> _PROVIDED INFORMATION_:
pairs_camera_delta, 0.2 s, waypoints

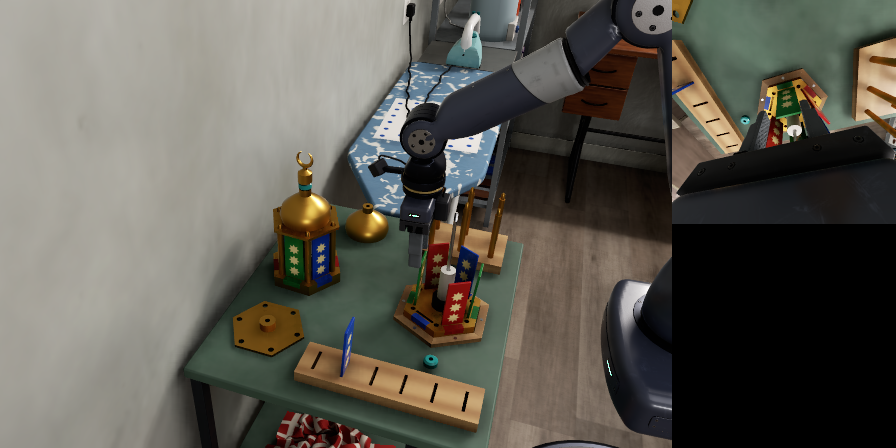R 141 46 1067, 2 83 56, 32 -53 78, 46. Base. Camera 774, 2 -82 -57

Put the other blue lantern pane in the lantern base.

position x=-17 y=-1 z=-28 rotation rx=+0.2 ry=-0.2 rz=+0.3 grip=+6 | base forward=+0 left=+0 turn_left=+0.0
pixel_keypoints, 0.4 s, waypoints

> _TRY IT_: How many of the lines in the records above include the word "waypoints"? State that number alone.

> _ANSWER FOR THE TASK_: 2